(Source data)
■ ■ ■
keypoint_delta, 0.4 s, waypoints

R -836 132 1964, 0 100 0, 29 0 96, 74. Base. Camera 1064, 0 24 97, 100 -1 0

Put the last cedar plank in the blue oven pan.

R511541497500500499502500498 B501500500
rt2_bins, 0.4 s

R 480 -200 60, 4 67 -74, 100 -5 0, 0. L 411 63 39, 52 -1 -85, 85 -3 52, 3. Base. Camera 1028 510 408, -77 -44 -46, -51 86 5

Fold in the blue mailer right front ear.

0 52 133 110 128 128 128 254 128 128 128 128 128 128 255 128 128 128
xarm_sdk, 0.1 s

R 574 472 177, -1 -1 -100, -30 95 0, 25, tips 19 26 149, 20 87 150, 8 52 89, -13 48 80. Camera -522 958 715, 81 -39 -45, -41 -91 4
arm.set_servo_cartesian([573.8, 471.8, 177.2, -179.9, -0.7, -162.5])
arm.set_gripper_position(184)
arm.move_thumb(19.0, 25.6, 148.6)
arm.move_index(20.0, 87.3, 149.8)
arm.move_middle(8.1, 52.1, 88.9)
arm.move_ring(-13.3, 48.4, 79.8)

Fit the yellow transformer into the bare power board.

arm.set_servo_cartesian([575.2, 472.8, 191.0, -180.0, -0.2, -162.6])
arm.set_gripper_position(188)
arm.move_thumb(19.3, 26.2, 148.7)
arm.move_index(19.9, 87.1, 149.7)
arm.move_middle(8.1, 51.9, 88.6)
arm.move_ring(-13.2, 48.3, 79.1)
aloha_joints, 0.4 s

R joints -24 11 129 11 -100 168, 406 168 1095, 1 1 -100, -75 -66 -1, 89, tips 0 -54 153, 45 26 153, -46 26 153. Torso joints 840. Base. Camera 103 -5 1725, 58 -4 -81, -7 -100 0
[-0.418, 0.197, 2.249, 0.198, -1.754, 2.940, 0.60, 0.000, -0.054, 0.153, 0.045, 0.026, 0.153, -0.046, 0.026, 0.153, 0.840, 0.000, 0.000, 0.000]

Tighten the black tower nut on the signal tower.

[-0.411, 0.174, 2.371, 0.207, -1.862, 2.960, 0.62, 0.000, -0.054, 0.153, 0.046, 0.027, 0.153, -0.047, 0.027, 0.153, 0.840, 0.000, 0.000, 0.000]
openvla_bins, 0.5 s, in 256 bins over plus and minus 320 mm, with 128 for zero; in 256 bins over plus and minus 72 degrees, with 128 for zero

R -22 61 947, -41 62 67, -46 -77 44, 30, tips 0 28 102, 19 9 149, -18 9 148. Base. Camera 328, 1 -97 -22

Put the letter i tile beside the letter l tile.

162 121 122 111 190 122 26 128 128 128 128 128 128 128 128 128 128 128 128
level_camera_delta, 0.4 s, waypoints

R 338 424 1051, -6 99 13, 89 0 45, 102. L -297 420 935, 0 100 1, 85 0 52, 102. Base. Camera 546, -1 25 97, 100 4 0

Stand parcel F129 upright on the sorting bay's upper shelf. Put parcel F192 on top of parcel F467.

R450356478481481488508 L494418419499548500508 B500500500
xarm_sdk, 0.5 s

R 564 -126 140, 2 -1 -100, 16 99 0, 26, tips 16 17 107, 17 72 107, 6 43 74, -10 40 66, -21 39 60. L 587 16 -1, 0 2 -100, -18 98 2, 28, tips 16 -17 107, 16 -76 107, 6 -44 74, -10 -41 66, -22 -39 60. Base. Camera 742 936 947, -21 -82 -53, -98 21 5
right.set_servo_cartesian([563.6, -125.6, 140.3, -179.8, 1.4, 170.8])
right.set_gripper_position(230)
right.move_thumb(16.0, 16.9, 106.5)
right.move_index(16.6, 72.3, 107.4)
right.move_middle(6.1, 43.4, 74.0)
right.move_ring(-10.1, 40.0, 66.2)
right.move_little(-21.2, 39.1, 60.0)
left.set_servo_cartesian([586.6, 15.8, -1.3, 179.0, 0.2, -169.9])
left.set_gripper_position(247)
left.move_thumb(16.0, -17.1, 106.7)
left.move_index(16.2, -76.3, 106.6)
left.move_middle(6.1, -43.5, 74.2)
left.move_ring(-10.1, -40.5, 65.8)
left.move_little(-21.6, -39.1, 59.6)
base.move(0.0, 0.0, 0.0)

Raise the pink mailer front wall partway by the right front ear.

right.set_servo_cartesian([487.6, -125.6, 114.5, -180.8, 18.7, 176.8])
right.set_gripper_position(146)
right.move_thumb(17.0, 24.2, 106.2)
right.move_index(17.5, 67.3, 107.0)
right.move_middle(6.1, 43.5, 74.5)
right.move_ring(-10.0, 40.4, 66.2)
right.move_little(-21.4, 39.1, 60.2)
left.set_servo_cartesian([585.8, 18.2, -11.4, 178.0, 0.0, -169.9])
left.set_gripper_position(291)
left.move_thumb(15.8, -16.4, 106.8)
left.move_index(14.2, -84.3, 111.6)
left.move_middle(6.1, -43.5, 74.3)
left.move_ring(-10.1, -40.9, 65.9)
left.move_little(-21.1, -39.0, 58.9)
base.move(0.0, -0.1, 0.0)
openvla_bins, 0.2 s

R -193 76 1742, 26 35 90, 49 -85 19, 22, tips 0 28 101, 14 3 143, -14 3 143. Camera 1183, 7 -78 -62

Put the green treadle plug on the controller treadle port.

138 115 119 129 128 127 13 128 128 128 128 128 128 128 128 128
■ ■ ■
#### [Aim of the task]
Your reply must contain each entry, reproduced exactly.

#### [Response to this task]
keypoint_delta, 0.4 s, waypoints

R -836 132 1964, 0 100 0, 29 0 96, 74. Base. Camera 1064, 0 24 97, 100 -1 0

Put the last cedar plank in the blue oven pan.

R511541497500500499502500498 B501500500
rt2_bins, 0.4 s

R 480 -200 60, 4 67 -74, 100 -5 0, 0. L 411 63 39, 52 -1 -85, 85 -3 52, 3. Base. Camera 1028 510 408, -77 -44 -46, -51 86 5

Fold in the blue mailer right front ear.

0 52 133 110 128 128 128 254 128 128 128 128 128 128 255 128 128 128
xarm_sdk, 0.1 s

R 574 472 177, -1 -1 -100, -30 95 0, 25, tips 19 26 149, 20 87 150, 8 52 89, -13 48 80. Camera -522 958 715, 81 -39 -45, -41 -91 4
arm.set_servo_cartesian([573.8, 471.8, 177.2, -179.9, -0.7, -162.5])
arm.set_gripper_position(184)
arm.move_thumb(19.0, 25.6, 148.6)
arm.move_index(20.0, 87.3, 149.8)
arm.move_middle(8.1, 52.1, 88.9)
arm.move_ring(-13.3, 48.4, 79.8)

Fit the yellow transformer into the bare power board.

arm.set_servo_cartesian([575.2, 472.8, 191.0, -180.0, -0.2, -162.6])
arm.set_gripper_position(188)
arm.move_thumb(19.3, 26.2, 148.7)
arm.move_index(19.9, 87.1, 149.7)
arm.move_middle(8.1, 51.9, 88.6)
arm.move_ring(-13.2, 48.3, 79.1)
aloha_joints, 0.4 s

R joints -24 11 129 11 -100 168, 406 168 1095, 1 1 -100, -75 -66 -1, 89, tips 0 -54 153, 45 26 153, -46 26 153. Torso joints 840. Base. Camera 103 -5 1725, 58 -4 -81, -7 -100 0
[-0.418, 0.197, 2.249, 0.198, -1.754, 2.940, 0.60, 0.000, -0.054, 0.153, 0.045, 0.026, 0.153, -0.046, 0.026, 0.153, 0.840, 0.000, 0.000, 0.000]

Tighten the black tower nut on the signal tower.

[-0.411, 0.174, 2.371, 0.207, -1.862, 2.960, 0.62, 0.000, -0.054, 0.153, 0.046, 0.027, 0.153, -0.047, 0.027, 0.153, 0.840, 0.000, 0.000, 0.000]
openvla_bins, 0.5 s, in 256 bins over plus and minus 320 mm, with 128 for zero; in 256 bins over plus and minus 72 degrees, with 128 for zero

R -22 61 947, -41 62 67, -46 -77 44, 30, tips 0 28 102, 19 9 149, -18 9 148. Base. Camera 328, 1 -97 -22

Put the letter i tile beside the letter l tile.

162 121 122 111 190 122 26 128 128 128 128 128 128 128 128 128 128 128 128
level_camera_delta, 0.4 s, waypoints

R 338 424 1051, -6 99 13, 89 0 45, 102. L -297 420 935, 0 100 1, 85 0 52, 102. Base. Camera 546, -1 25 97, 100 4 0

Stand parcel F129 upright on the sorting bay's upper shelf. Put parcel F192 on top of parcel F467.

R450356478481481488508 L494418419499548500508 B500500500
xarm_sdk, 0.5 s

R 564 -126 140, 2 -1 -100, 16 99 0, 26, tips 16 17 107, 17 72 107, 6 43 74, -10 40 66, -21 39 60. L 587 16 -1, 0 2 -100, -18 98 2, 28, tips 16 -17 107, 16 -76 107, 6 -44 74, -10 -41 66, -22 -39 60. Base. Camera 742 936 947, -21 -82 -53, -98 21 5
right.set_servo_cartesian([563.6, -125.6, 140.3, -179.8, 1.4, 170.8])
right.set_gripper_position(230)
right.move_thumb(16.0, 16.9, 106.5)
right.move_index(16.6, 72.3, 107.4)
right.move_middle(6.1, 43.4, 74.0)
right.move_ring(-10.1, 40.0, 66.2)
right.move_little(-21.2, 39.1, 60.0)
left.set_servo_cartesian([586.6, 15.8, -1.3, 179.0, 0.2, -169.9])
left.set_gripper_position(247)
left.move_thumb(16.0, -17.1, 106.7)
left.move_index(16.2, -76.3, 106.6)
left.move_middle(6.1, -43.5, 74.2)
left.move_ring(-10.1, -40.5, 65.8)
left.move_little(-21.6, -39.1, 59.6)
base.move(0.0, 0.0, 0.0)

Raise the pink mailer front wall partway by the right front ear.

right.set_servo_cartesian([487.6, -125.6, 114.5, -180.8, 18.7, 176.8])
right.set_gripper_position(146)
right.move_thumb(17.0, 24.2, 106.2)
right.move_index(17.5, 67.3, 107.0)
right.move_middle(6.1, 43.5, 74.5)
right.move_ring(-10.0, 40.4, 66.2)
right.move_little(-21.4, 39.1, 60.2)
left.set_servo_cartesian([585.8, 18.2, -11.4, 178.0, 0.0, -169.9])
left.set_gripper_position(291)
left.move_thumb(15.8, -16.4, 106.8)
left.move_index(14.2, -84.3, 111.6)
left.move_middle(6.1, -43.5, 74.3)
left.move_ring(-10.1, -40.9, 65.9)
left.move_little(-21.1, -39.0, 58.9)
base.move(0.0, -0.1, 0.0)
openvla_bins, 0.2 s

R -193 76 1742, 26 35 90, 49 -85 19, 22, tips 0 28 101, 14 3 143, -14 3 143. Camera 1183, 7 -78 -62

Put the green treadle plug on the controller treadle port.

138 115 119 129 128 127 13 128 128 128 128 128 128 128 128 128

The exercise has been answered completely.